FRANKFORT, Ky. — In a story Aug. 2 about charges being dismissed against state Rep. Wesley Morgan, The Associated Press reported erroneously the number of liquor stores owned by the lawmaker. Morgan owns four liquor stores, not five.
A corrected version of the story is below:
Judge dismisses charge against GOP lawmaker in Kentucky
A judge has dismissed a criminal charge against a Republican state representative in Kentucky
By ADAM BEAM
FRANKFORT, Ky. — A Kentucky state lawmaker criticized for trying to pass legislation that would have benefited his liquor store business has been cleared of a criminal charge filed against him earlier this year.
Rep. Wesley Morgan was charged in April after police in Barbourville caught him moving alcoholic beverages between two of the four liquor stores he owns in central Kentucky. At the time, state law banned liquor store owners from carrying alcohol across county lines without a transporter’s license, a law designed to curtail bootlegging.

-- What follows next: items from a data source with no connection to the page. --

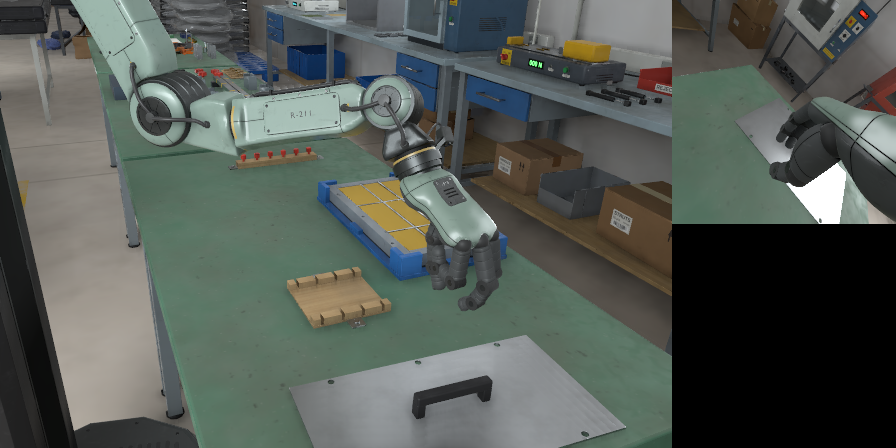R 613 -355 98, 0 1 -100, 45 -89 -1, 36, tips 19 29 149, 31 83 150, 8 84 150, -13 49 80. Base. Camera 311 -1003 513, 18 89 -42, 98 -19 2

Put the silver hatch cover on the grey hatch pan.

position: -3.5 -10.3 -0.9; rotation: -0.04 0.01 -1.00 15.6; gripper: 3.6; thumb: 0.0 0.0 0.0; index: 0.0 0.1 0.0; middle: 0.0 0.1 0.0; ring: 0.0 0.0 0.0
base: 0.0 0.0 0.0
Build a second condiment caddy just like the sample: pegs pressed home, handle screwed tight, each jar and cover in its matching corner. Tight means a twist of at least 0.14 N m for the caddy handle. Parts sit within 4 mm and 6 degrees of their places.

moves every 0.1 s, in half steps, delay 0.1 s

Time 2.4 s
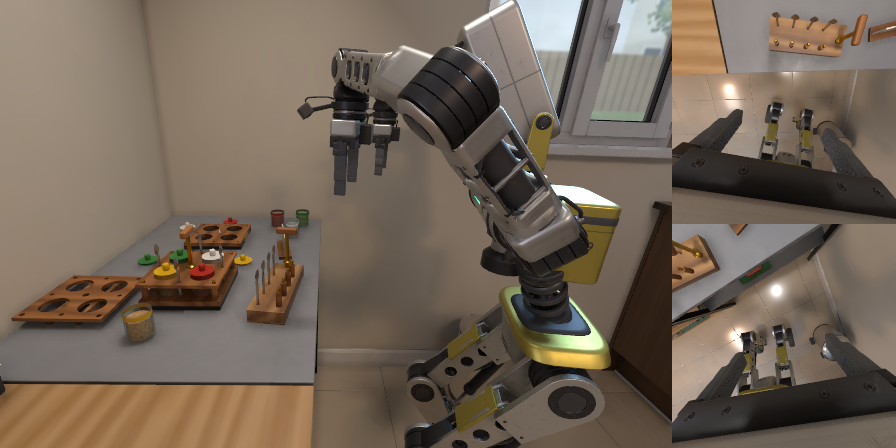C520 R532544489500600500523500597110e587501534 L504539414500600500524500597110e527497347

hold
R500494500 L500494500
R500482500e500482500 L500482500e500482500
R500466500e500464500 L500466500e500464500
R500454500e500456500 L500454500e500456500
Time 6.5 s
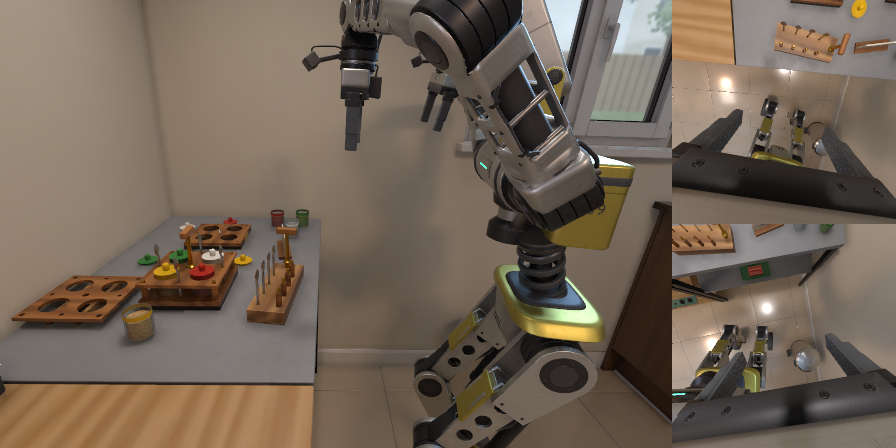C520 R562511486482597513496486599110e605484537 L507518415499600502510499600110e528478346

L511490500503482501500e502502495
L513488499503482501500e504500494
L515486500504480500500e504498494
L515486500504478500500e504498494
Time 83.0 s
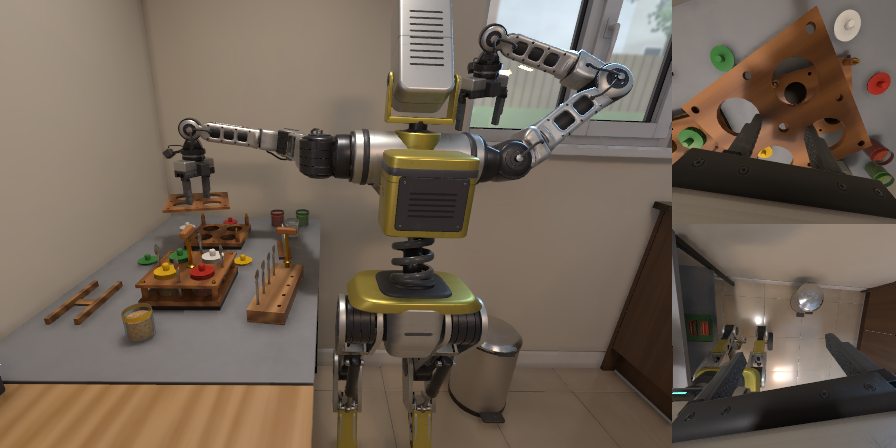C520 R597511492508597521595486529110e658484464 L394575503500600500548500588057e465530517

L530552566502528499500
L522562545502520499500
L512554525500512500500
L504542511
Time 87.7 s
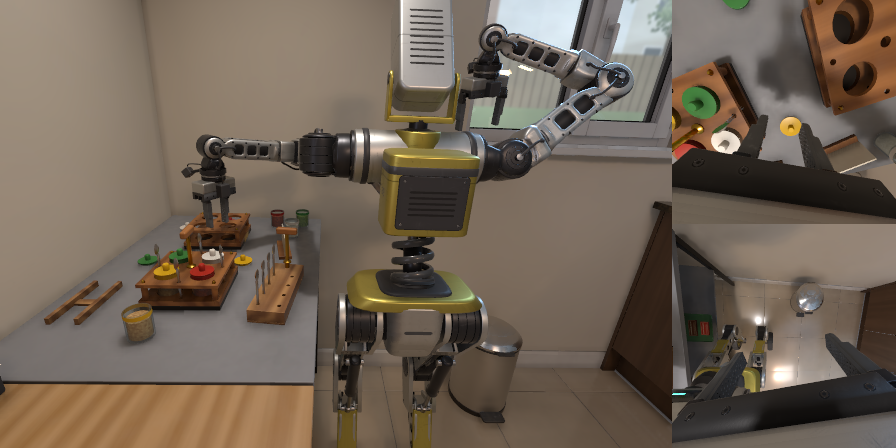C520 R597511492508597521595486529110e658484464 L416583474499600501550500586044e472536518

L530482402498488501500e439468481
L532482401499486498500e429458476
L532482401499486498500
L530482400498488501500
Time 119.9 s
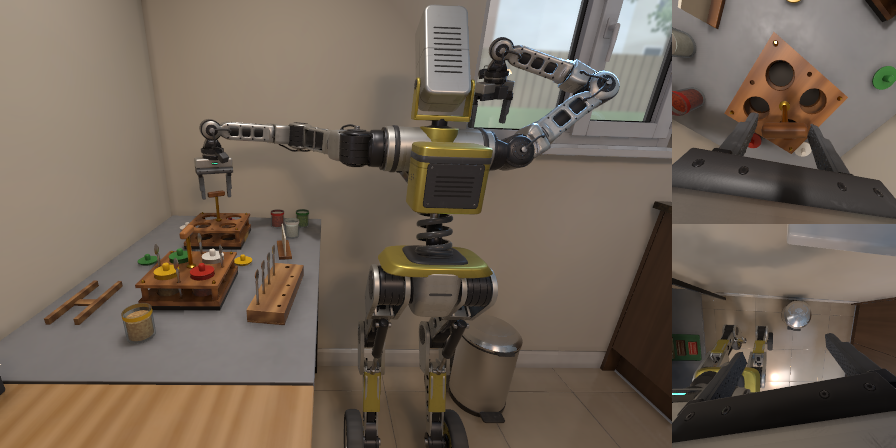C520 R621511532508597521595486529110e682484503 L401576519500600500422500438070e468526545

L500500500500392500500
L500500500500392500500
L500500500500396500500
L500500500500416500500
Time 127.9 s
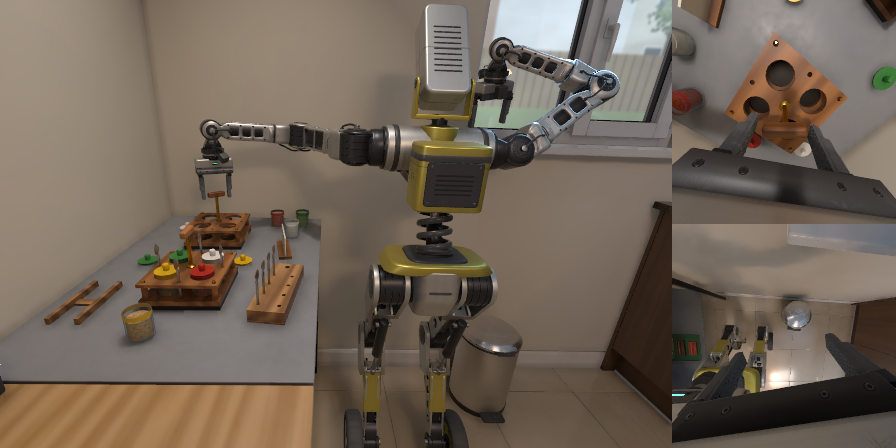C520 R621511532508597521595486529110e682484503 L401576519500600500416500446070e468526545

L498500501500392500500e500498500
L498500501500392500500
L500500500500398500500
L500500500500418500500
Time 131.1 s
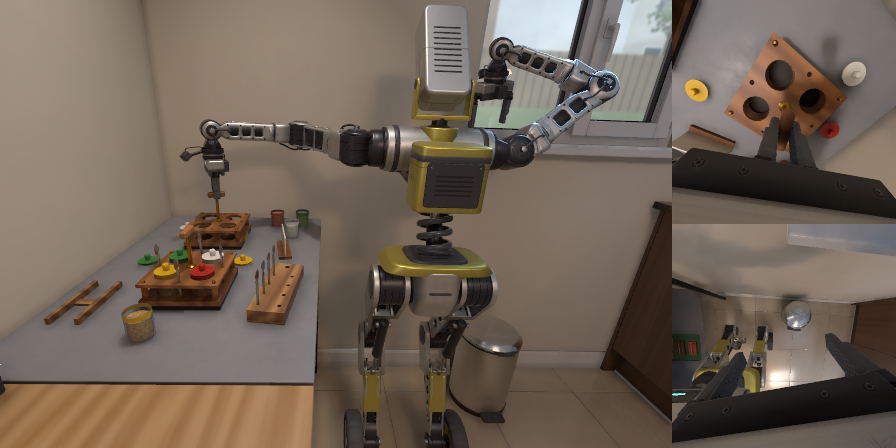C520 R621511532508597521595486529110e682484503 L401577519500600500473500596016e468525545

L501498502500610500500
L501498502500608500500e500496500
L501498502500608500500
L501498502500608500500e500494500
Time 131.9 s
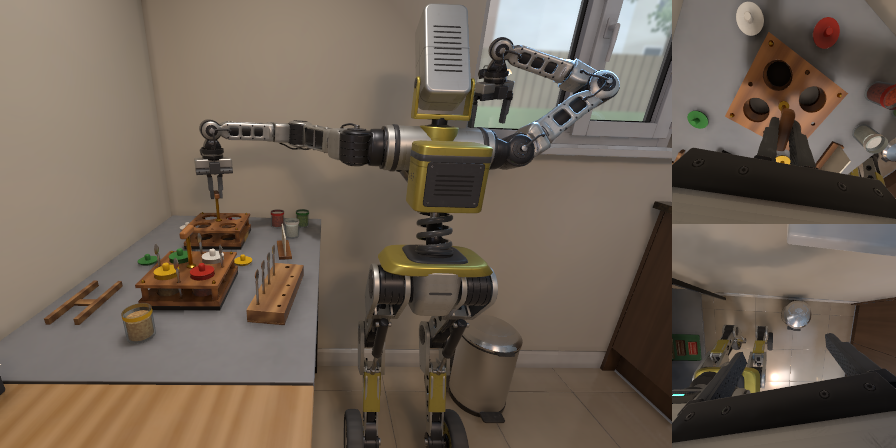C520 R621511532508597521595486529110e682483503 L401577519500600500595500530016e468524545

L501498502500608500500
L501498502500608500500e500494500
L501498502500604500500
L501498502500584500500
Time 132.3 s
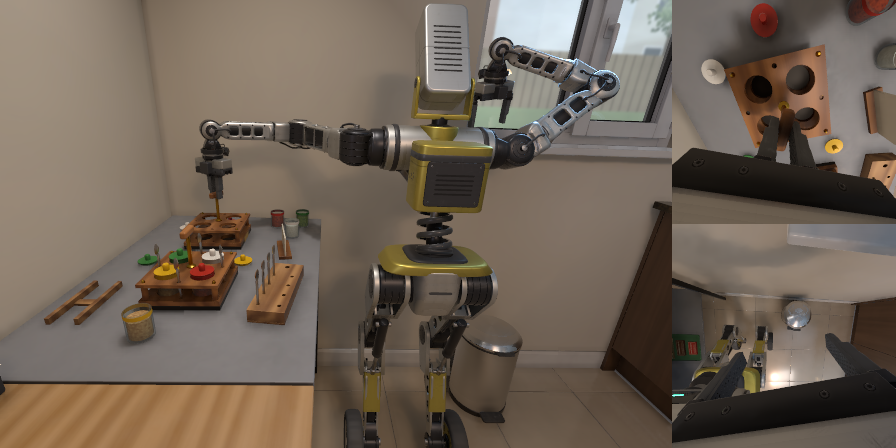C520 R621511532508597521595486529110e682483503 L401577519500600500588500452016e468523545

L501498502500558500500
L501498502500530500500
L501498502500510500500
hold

Morgan tried to change that law during the legislative session, one of seven bills he filed that would have benefited liquor store owners like himself. He was criticized by an ethics watchdog group, and his bill did not pass. However, a similar bill sponsored by a fellow Republican lawmaker did pass. That bill said liquor store owners could transfer alcohol between their stores without a transporter’s license as long as they have “prior written approval of the administrator.”
That law went into effect July 1. But Morgan was charged April 26. Tuesday, Judge Wendell Hammonds dismissed that charge and said Morgan was allowed to “take advantage” of the new law even though it had not yet gone into effect.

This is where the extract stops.